Except I remember my times as sysadmin, putting out fires on Tomcats brought to their knees by 1 poorly performing query and a few impatient users hitting F5.
Yes, async is indeed more complex but it is a measurable improvement over previous - thread based - designs, and it is trivial to hit scenarios where it will make a difference.
Just like anything though, it must be applied sensibly: not every single call must be decomposed into a choreography of async collaborators (yes, listen that, it’s “architecture talk”, it’s like that dark language used in Mordor that even Gandalf is scared to pronounce. Ever worked on a DDD/CQRS/ES project? ;)
It does scale on modern hardware pretty fine... and I say that as have written tons of epoll networking layer (with a single buffer, no copy, parse off the network buffer, etc.)
Mid 2000s there were tons of benchmarks on Java NIO. Until you get into 10k connections thread's overhead and context switching is nothing to worry about.
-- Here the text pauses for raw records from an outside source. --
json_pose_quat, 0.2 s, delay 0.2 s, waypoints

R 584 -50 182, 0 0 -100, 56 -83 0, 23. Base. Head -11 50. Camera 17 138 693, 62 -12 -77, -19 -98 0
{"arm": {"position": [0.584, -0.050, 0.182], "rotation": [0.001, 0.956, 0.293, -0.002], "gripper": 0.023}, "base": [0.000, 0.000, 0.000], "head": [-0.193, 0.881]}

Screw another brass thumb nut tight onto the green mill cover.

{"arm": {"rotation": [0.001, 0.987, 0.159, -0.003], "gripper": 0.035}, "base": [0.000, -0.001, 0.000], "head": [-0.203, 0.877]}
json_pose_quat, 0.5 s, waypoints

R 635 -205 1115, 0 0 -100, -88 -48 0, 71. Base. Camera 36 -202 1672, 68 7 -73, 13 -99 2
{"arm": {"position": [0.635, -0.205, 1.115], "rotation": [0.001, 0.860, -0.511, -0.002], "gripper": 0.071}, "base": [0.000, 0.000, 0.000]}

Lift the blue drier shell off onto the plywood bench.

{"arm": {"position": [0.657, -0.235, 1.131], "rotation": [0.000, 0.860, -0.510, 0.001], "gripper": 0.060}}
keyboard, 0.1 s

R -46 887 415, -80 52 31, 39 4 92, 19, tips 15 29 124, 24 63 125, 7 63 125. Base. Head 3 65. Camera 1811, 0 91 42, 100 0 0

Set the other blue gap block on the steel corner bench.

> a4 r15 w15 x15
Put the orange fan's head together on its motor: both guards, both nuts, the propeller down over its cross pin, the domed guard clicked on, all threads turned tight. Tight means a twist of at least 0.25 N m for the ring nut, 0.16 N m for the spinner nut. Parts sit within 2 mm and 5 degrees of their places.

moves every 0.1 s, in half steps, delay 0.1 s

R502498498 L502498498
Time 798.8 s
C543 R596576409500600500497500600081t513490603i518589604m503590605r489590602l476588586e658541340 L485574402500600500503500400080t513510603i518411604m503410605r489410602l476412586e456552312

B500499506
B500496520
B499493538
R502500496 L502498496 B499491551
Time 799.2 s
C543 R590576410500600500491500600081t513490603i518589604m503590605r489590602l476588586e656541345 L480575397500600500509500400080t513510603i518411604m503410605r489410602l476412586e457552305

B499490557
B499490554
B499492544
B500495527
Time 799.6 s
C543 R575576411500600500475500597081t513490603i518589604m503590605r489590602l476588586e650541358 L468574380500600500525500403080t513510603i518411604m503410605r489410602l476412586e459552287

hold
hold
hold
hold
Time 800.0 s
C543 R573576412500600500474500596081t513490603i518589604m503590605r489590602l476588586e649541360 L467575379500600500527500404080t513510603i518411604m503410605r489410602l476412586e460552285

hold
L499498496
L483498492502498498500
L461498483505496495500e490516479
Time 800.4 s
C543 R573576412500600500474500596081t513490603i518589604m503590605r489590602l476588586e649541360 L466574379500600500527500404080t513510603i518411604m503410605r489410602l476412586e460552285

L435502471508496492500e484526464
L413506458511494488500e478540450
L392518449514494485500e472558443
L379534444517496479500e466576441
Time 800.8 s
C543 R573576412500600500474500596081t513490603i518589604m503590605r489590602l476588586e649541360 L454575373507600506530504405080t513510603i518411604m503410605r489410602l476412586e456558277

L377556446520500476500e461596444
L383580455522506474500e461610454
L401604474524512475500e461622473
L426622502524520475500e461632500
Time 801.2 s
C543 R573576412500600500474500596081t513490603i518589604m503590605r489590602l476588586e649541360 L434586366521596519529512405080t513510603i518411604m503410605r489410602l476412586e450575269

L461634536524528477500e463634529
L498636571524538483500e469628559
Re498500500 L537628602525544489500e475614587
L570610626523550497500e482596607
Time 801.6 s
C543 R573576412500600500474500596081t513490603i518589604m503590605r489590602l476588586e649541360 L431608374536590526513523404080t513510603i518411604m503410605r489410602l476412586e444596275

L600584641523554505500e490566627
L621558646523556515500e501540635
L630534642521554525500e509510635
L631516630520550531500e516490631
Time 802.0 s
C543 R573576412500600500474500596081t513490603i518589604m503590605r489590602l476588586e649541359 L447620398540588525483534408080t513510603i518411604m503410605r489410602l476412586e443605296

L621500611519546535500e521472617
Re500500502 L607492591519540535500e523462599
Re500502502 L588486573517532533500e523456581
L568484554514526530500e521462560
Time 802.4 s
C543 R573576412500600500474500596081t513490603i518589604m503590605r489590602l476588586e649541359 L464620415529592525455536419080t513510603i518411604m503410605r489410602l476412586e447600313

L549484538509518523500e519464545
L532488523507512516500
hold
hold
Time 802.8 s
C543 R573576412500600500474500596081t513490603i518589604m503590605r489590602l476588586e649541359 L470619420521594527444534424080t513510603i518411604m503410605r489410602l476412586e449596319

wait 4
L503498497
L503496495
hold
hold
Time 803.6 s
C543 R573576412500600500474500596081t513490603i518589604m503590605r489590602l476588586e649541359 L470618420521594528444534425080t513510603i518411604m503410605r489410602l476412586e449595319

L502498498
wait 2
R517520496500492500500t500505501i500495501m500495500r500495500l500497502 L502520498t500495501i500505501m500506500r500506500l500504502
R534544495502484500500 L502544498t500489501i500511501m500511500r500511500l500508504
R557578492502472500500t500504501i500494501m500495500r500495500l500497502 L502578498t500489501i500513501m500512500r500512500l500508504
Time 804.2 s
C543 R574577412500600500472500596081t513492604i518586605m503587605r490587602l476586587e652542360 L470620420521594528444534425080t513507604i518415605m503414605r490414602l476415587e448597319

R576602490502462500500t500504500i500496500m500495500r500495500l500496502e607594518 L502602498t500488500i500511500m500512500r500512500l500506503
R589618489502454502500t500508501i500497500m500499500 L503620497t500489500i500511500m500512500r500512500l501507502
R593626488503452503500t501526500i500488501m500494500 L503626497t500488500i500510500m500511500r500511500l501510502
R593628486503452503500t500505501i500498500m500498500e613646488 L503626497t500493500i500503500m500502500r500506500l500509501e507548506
Also OS kernels got better at handling thousands of threads.
Writing a thousands connection server turns into writing a proper scheduler.
The only downside of thread-per-conn are the latency non-guarantees, on short packages and long lasting connections (+the extra costs of context switches) as you rely on the OS scheduler mercy to do the right thing.
> The "thread-per-connection" model doesn't scale. It's simply not resource-efficient in any way.
That's a myth. It can be shown that async (event based) and thread based models are semantically equivalent [1]. The details about performance entirely come down to the implementation of either model.
Generally if you implement green threads, such as in Erlang, Ruby, or Go, you can do "thread per request" very efficiently and in a cache friendly way - such that you should achieve the same performance as an event based model.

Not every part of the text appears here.